Предыдущая | Содержание | Следующая

Долорес Данте. Официантка

Она двадцать три года работает официанткой в одном и том же ресторане. Многие его посетители рассчитываются по кредитным карточкам — участники всевозможных съездов, политические и профсоюзные деятели, представители всяческих агентств. Она работает с пяти вечера до двух часов ночи шесть дней в неделю. Приходит она пораньше, «чтобы приготовить всё наперед — столовые приборы, масло, ну и прочее. Когда люди приходят и спрашивают тебя, хочется успеть обслужить их всех — так ведь заработаешь больше».

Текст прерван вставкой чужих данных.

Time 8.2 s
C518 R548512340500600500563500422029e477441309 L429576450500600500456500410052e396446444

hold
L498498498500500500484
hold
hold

«Я пошла в официантки, потому что мне нужны были деньги, а в конторе много ли получишь. Мы с мужем разошлись, и он бросил меня с долгами и с тремя детьми на руках. Младшенькому было тогда шесть месяцев. Чаевые — это деньги. Первую десятидолларовую бумажку на чай дал мне агент «Викинга». Такой здоровяк и убежденный атеист. Вот нам и было о чем поговорить, я ведь тоже атеистка.

Все говорят, что официанток бросают мужья. Они не хотят понять одного: когда тебя бросает муж, нужно зарабатывать, вот и идешь на эту работу. А мужья-то бросили их не потому, что они официантки».

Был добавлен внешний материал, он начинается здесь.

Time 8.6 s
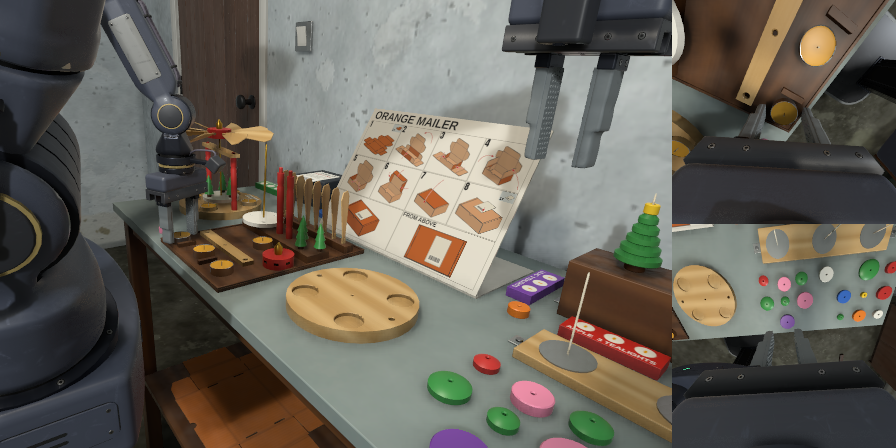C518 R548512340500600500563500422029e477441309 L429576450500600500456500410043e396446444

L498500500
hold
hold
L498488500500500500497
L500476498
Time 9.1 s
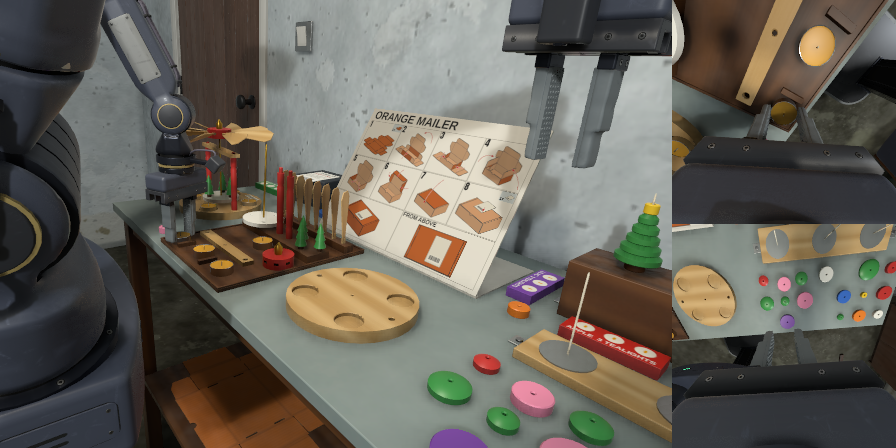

— Мне просто необходимо быть официанткой. Как еще я могу побольше узнать о людях? Как еще я могу посмотреть мир? К каждому ведь не подойдешь. Ну, так пусть они ко мне приходят. Все хотят есть, все испытывают голод. А я их кормлю. Если у них был тяжелый день, с кофе подам немножко философии. А к коктейлю добавлю науки управления.

Я говорю о том, что меня тревожит. Если они производят мыло, я говорю о том, что думаю про загрязнение окружающей среды. А если автомобили, то мне и про это есть что сказать. Наливая воду, я скажу: «Вот прошу — ваша доля ртути на сегодня». А если подаю сливки, то говорю: «Ну, вот вам ваш заменитель. Сегодня, по-моему, жидкая пластмасса». Подавать молча я просто не могу. У меня своя точка зрения на любой предмет. Вначале я говорила о теологии, но начальству это не понравилось. Теперь я увлекаюсь политикой, ну, и это тоже начальству не по вкусу. Я разговариваю sotto voce. Но когда разгорячусь, мне на все плевать. Я говорю, как говорят итальянцы. Я прислуживать не собираюсь. Я обслуживаю людей. А это разные вещи.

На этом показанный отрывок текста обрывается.